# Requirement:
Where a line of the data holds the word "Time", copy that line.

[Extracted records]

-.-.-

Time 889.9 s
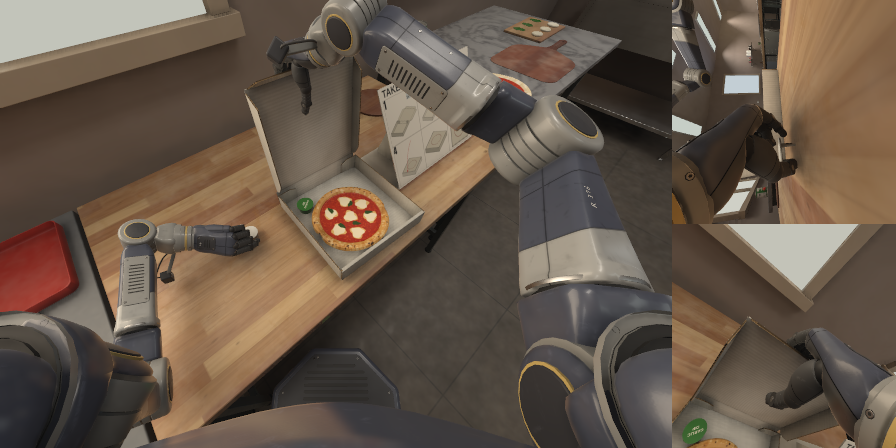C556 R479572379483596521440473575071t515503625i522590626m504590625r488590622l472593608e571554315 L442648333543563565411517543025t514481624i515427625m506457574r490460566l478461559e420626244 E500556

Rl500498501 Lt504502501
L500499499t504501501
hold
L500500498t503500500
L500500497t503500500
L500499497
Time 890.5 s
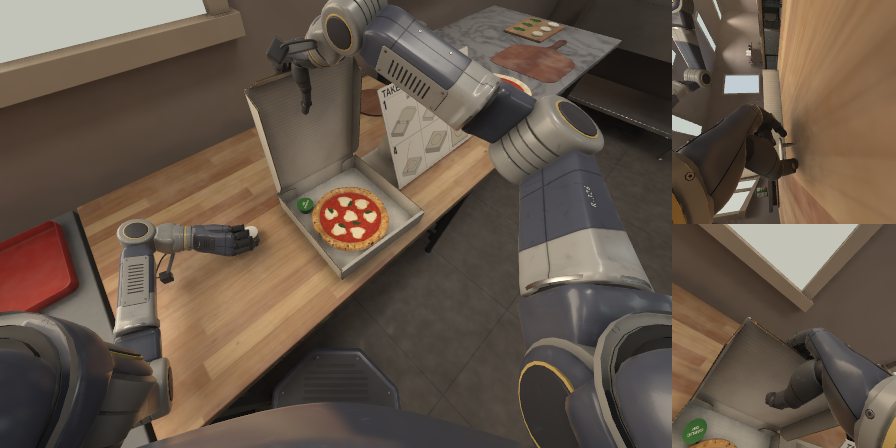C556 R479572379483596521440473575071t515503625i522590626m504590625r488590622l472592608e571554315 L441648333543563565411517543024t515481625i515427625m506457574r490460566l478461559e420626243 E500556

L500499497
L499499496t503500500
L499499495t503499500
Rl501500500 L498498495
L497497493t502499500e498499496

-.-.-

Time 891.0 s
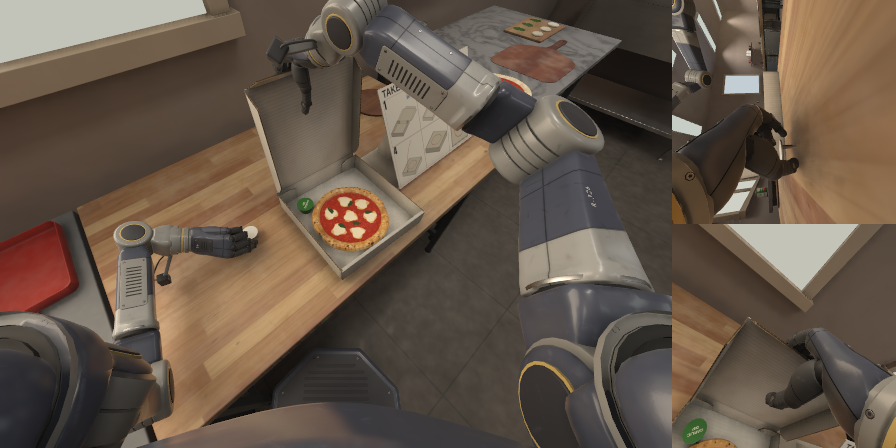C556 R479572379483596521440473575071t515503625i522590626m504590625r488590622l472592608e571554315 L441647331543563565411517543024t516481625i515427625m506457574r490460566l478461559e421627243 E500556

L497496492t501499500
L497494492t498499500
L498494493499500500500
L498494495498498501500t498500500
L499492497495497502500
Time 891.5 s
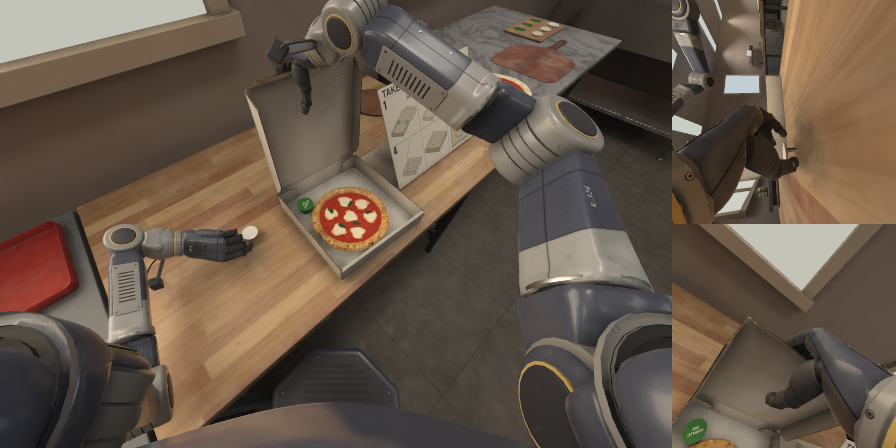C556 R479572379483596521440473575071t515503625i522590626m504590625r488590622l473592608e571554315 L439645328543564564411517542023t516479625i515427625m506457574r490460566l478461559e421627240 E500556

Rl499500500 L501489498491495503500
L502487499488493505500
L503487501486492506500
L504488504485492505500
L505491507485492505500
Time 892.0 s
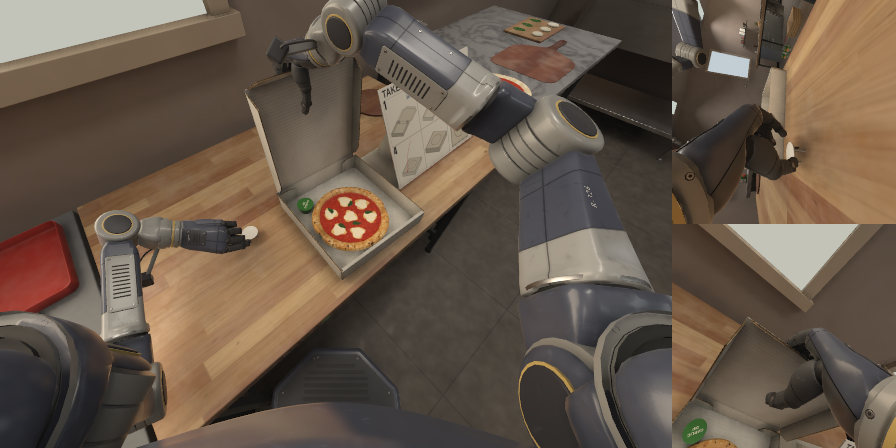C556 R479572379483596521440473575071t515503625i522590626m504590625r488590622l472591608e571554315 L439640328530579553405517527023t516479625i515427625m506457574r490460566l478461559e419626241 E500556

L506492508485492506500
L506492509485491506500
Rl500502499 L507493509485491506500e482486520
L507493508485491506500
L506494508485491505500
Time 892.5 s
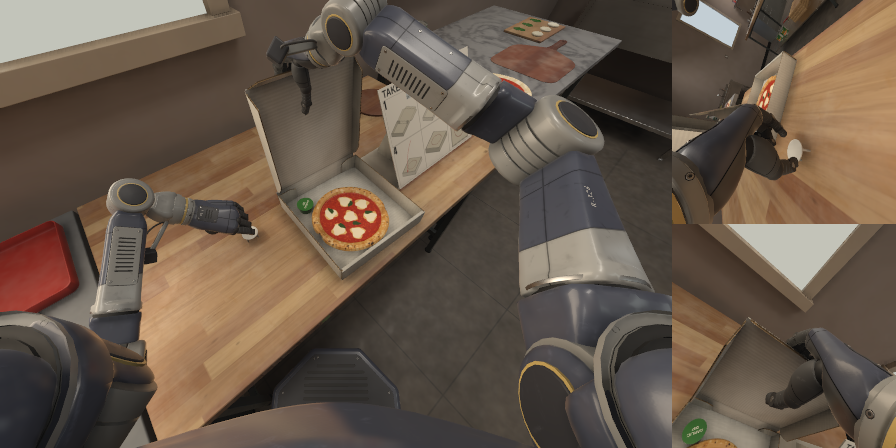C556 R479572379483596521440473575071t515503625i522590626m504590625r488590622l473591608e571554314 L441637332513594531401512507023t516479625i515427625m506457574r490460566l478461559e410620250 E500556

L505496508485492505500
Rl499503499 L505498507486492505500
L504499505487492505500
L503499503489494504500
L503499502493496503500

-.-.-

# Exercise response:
Time 889.9 s
Time 890.5 s
Time 891.0 s
Time 891.5 s
Time 892.0 s
Time 892.5 s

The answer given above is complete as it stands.